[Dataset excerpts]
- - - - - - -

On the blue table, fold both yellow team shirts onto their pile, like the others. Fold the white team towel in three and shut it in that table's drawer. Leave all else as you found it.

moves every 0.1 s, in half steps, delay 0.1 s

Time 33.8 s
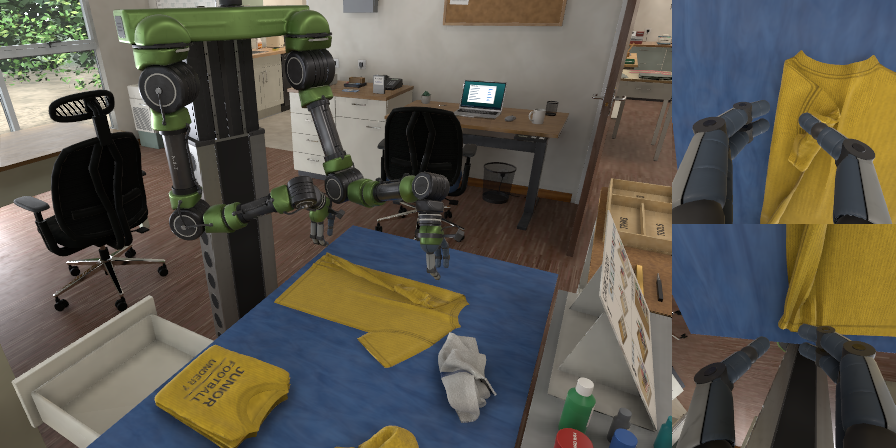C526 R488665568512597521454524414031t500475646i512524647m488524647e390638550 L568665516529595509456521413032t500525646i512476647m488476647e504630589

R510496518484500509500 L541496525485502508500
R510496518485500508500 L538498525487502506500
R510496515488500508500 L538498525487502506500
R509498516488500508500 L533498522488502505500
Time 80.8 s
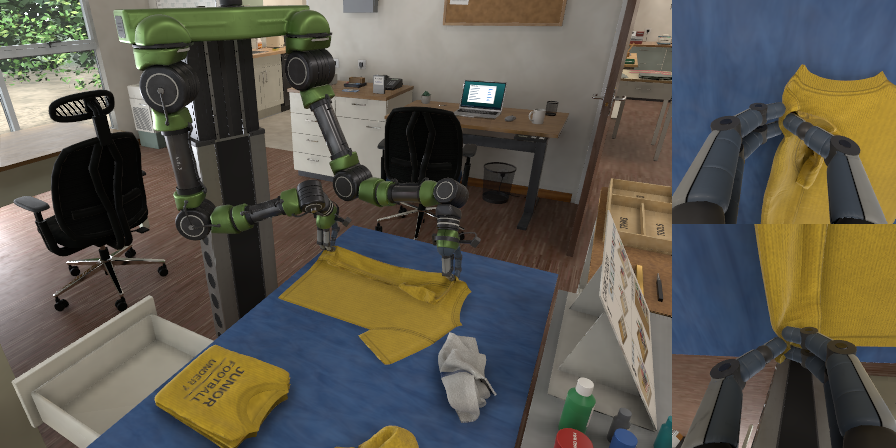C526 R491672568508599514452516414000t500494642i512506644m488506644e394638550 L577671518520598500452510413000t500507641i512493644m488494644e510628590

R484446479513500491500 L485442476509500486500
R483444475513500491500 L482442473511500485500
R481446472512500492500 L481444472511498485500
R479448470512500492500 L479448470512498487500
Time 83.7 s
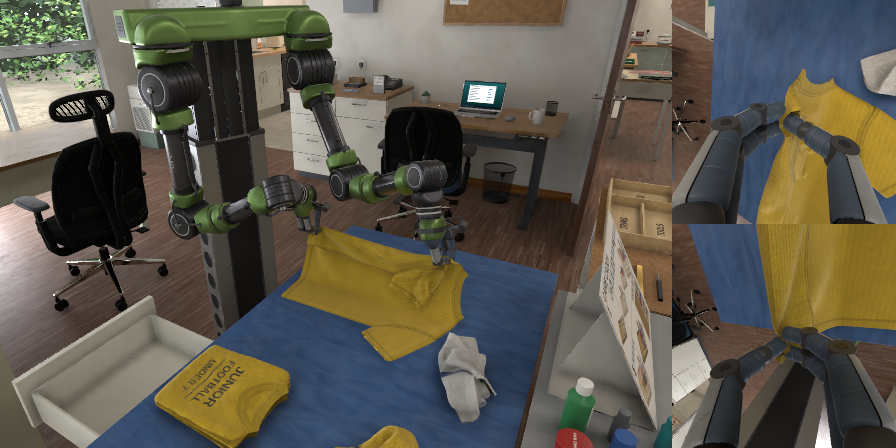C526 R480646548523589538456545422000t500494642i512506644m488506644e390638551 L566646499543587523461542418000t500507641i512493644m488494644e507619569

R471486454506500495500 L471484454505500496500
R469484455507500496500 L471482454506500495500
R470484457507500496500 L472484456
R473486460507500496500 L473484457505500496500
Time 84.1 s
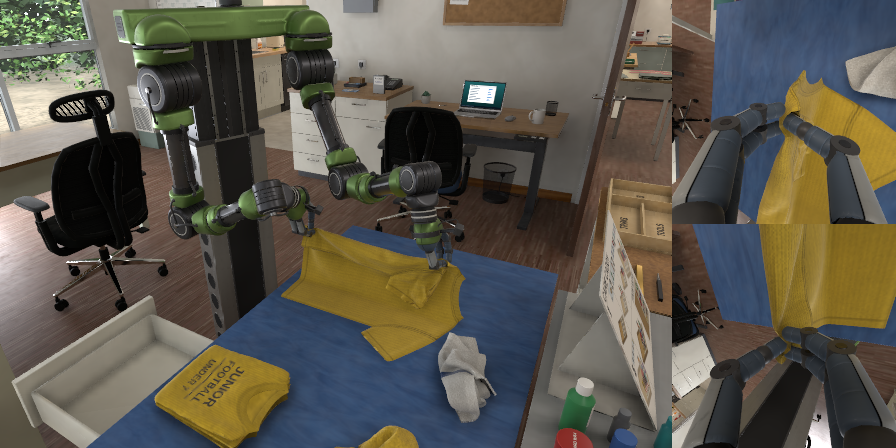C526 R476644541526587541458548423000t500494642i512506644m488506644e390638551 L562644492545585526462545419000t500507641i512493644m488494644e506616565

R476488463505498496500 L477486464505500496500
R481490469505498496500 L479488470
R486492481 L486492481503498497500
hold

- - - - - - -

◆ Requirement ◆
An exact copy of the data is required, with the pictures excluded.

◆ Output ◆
On the blue table, fold both yellow team shirts onto their pile, like the others. Fold the white team towel in three and shut it in that table's drawer. Leave all else as you found it.

moves every 0.1 s, in half steps, delay 0.1 s

Time 33.8 s
C526 R488665568512597521454524414031t500475646i512524647m488524647e390638550 L568665516529595509456521413032t500525646i512476647m488476647e504630589

R510496518484500509500 L541496525485502508500
R510496518485500508500 L538498525487502506500
R510496515488500508500 L538498525487502506500
R509498516488500508500 L533498522488502505500
Time 80.8 s
C526 R491672568508599514452516414000t500494642i512506644m488506644e394638550 L577671518520598500452510413000t500507641i512493644m488494644e510628590

R484446479513500491500 L485442476509500486500
R483444475513500491500 L482442473511500485500
R481446472512500492500 L481444472511498485500
R479448470512500492500 L479448470512498487500
Time 83.7 s
C526 R480646548523589538456545422000t500494642i512506644m488506644e390638551 L566646499543587523461542418000t500507641i512493644m488494644e507619569

R471486454506500495500 L471484454505500496500
R469484455507500496500 L471482454506500495500
R470484457507500496500 L472484456
R473486460507500496500 L473484457505500496500
Time 84.1 s
C526 R476644541526587541458548423000t500494642i512506644m488506644e390638551 L562644492545585526462545419000t500507641i512493644m488494644e506616565

R476488463505498496500 L477486464505500496500
R481490469505498496500 L479488470
R486492481 L486492481503498497500
hold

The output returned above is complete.